18-year-old Helena Muffly wrote exactly 100 years ago today:
Tuesday, April 22, 1913: Just one more day and then my school days will be ended. I believe I’ll feel rather sorry when they are all past. I hope it will be nice tomorrow and everything goes off all right in the evening.
Cope’s dinosaur which March claimed had the head on the wrong end. (Source: Wikipedia)
Her middle-aged granddaughter’s comments 100 years later:
One more day until graduation! The exhilaration Grandma felt the previous week about the end of school now seems tempered with the realization that those days were behind her and that there were things about school that she’d miss.
Grandma sounded a bit nervous about the graduation ceremony. She probably hoped that her speech on The Relics of the Earth’s Past would go well.
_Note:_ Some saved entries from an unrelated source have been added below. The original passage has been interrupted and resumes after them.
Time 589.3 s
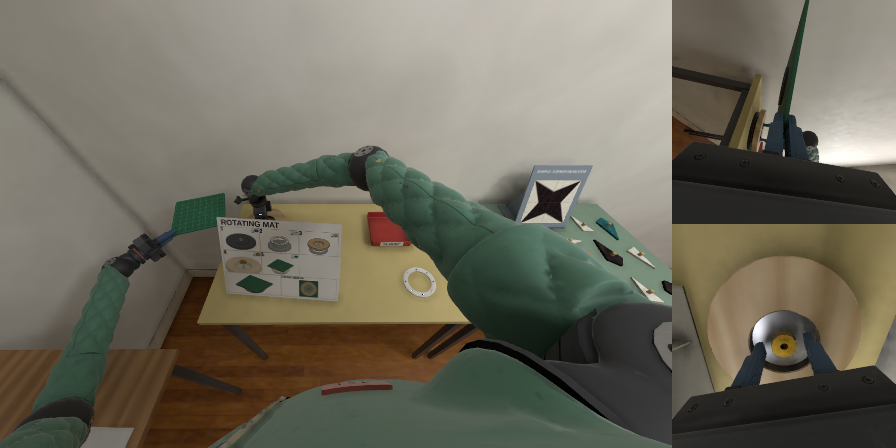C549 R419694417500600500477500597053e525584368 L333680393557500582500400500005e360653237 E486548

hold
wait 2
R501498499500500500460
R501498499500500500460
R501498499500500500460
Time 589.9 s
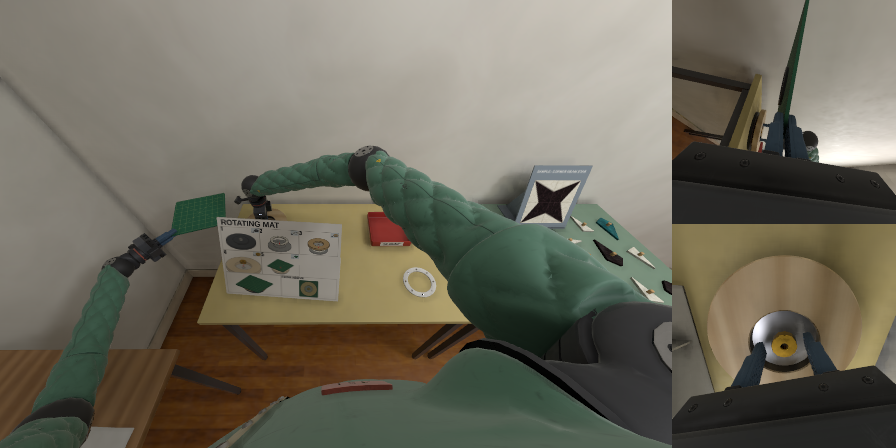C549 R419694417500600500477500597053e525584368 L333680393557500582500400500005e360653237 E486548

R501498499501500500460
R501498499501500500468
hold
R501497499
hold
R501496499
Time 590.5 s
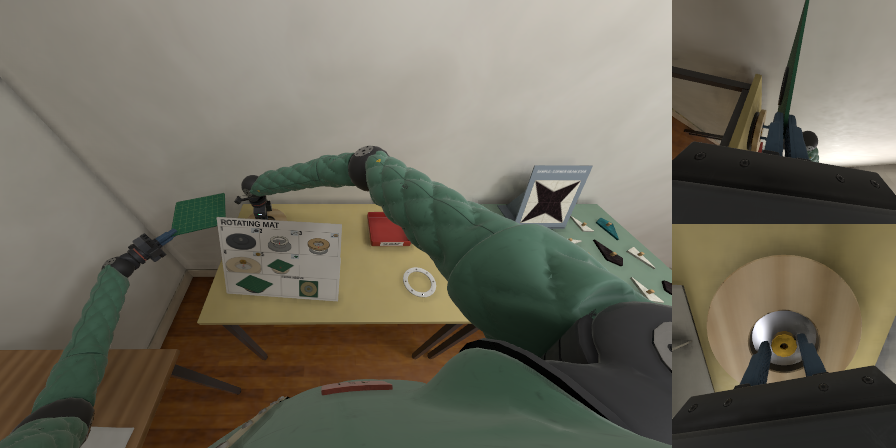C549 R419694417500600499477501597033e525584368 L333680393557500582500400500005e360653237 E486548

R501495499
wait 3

Yesterday’s post explored her speech topic. Vanbraman wrote a comment, and suggested that it might have been about the Bone Wars or been inspired by a book published in 1912 by Sir Arthur Conan Doyle called The Lost World.
I had never heard of either the Bone Wars or the book, so I did a little research.
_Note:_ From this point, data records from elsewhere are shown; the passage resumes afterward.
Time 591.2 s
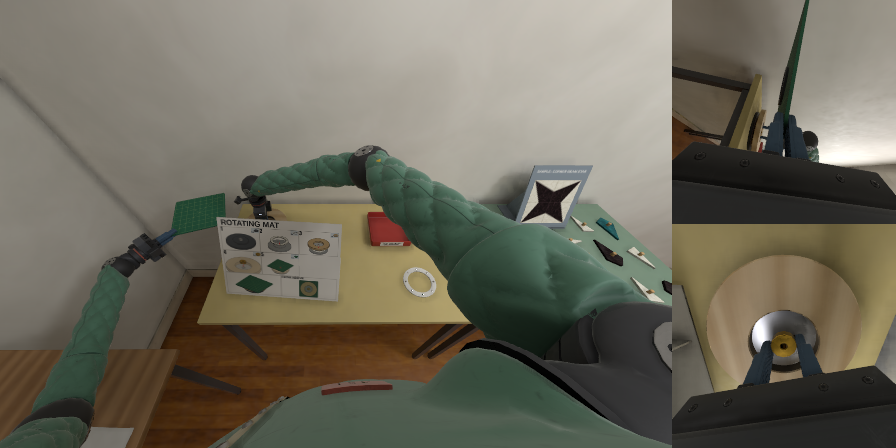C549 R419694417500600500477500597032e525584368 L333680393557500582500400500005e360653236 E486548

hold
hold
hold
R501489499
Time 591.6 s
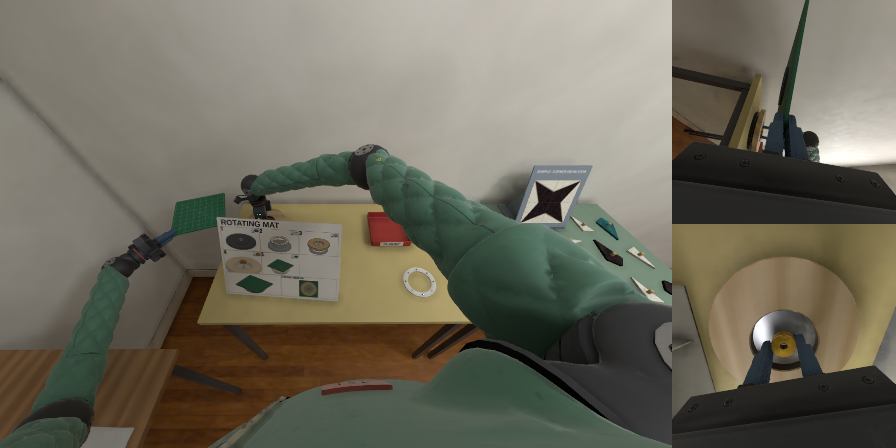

A hundred years ago there was an incredible amount of interest in dinosaurs and dinosaur bones.
The Bone Wars refer to a period in the late 1800s when there were several major expeditions that searched for dinosaur bones. There was a rivalry between two paleontologists, Orthniel Charles Marsh and Edward Drinker Cope, to discover additional bones. They both were very secretive, and accused the other of stealing bones and exploration sites. Each claimed that the other was not a credible scientist. For example, Marsh claimed that Cope put the head on the wrong end of a dinosaur. However, the field as a whole benefited from their many discoveries and the feud increased the interest of the public in dinosaurs.
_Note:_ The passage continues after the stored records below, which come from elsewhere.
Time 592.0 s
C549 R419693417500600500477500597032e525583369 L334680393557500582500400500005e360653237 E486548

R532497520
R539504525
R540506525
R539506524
According to Wikipedia, The Lost World by Sir Arthur Conan Doyle is a superb piece of science fiction about an expedition to the rain forests of Brazil in search of living dinosaurs. The book was republished in 2012 in honor of the hundredth anniversary of its original publication.
As happens so often, I’m ending up with more questions than answers. Was Grandma’s graduation speech about evolution (pro? . . or . . con?) like I thought yesterday. . . or was it about paleontology and dinosaurs? . . .. or something else?